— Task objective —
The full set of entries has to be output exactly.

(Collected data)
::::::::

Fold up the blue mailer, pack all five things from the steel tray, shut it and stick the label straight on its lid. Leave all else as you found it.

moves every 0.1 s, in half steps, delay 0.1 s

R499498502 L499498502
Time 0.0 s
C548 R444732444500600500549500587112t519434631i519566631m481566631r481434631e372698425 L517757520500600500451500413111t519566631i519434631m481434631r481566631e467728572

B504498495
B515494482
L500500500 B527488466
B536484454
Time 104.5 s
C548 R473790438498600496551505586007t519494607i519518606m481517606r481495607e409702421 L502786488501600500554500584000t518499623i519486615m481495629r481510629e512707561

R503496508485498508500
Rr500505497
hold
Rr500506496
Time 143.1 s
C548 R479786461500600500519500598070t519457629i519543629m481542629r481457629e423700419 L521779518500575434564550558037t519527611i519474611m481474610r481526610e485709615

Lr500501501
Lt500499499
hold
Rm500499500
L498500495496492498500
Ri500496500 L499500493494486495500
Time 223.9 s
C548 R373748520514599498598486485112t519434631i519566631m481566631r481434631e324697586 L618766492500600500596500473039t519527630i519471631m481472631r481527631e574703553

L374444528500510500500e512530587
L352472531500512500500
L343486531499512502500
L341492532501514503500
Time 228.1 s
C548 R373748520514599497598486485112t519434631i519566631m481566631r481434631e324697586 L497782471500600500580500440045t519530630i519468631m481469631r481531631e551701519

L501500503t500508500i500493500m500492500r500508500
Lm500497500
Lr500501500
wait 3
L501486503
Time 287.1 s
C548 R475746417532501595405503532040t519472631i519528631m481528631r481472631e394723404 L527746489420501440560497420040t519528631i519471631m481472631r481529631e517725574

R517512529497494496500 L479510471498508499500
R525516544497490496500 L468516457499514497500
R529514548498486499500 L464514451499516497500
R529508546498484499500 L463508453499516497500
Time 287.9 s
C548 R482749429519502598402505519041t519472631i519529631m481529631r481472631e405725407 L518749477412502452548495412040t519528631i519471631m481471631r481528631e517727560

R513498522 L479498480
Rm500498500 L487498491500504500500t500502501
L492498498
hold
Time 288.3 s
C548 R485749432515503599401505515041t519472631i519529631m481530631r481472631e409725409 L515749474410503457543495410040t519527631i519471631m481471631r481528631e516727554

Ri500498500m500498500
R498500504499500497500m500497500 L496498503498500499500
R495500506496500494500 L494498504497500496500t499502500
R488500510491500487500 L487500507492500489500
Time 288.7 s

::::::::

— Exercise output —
Fold up the blue mailer, pack all five things from the steel tray, shut it and stick the label straight on its lid. Leave all else as you found it.

moves every 0.1 s, in half steps, delay 0.1 s

R499498502 L499498502
Time 0.0 s
C548 R444732444500600500549500587112t519434631i519566631m481566631r481434631e372698425 L517757520500600500451500413111t519566631i519434631m481434631r481566631e467728572

B504498495
B515494482
L500500500 B527488466
B536484454
Time 104.5 s
C548 R473790438498600496551505586007t519494607i519518606m481517606r481495607e409702421 L502786488501600500554500584000t518499623i519486615m481495629r481510629e512707561

R503496508485498508500
Rr500505497
hold
Rr500506496
Time 143.1 s
C548 R479786461500600500519500598070t519457629i519543629m481542629r481457629e423700419 L521779518500575434564550558037t519527611i519474611m481474610r481526610e485709615

Lr500501501
Lt500499499
hold
Rm500499500
L498500495496492498500
Ri500496500 L499500493494486495500
Time 223.9 s
C548 R373748520514599498598486485112t519434631i519566631m481566631r481434631e324697586 L618766492500600500596500473039t519527630i519471631m481472631r481527631e574703553

L374444528500510500500e512530587
L352472531500512500500
L343486531499512502500
L341492532501514503500
Time 228.1 s
C548 R373748520514599497598486485112t519434631i519566631m481566631r481434631e324697586 L497782471500600500580500440045t519530630i519468631m481469631r481531631e551701519

L501500503t500508500i500493500m500492500r500508500
Lm500497500
Lr500501500
wait 3
L501486503
Time 287.1 s
C548 R475746417532501595405503532040t519472631i519528631m481528631r481472631e394723404 L527746489420501440560497420040t519528631i519471631m481472631r481529631e517725574

R517512529497494496500 L479510471498508499500
R525516544497490496500 L468516457499514497500
R529514548498486499500 L464514451499516497500
R529508546498484499500 L463508453499516497500
Time 287.9 s
C548 R482749429519502598402505519041t519472631i519529631m481529631r481472631e405725407 L518749477412502452548495412040t519528631i519471631m481471631r481528631e517727560

R513498522 L479498480
Rm500498500 L487498491500504500500t500502501
L492498498
hold
Time 288.3 s
C548 R485749432515503599401505515041t519472631i519529631m481530631r481472631e409725409 L515749474410503457543495410040t519527631i519471631m481471631r481528631e516727554

Ri500498500m500498500
R498500504499500497500m500497500 L496498503498500499500
R495500506496500494500 L494498504497500496500t499502500
R488500510491500487500 L487500507492500489500
Time 288.7 s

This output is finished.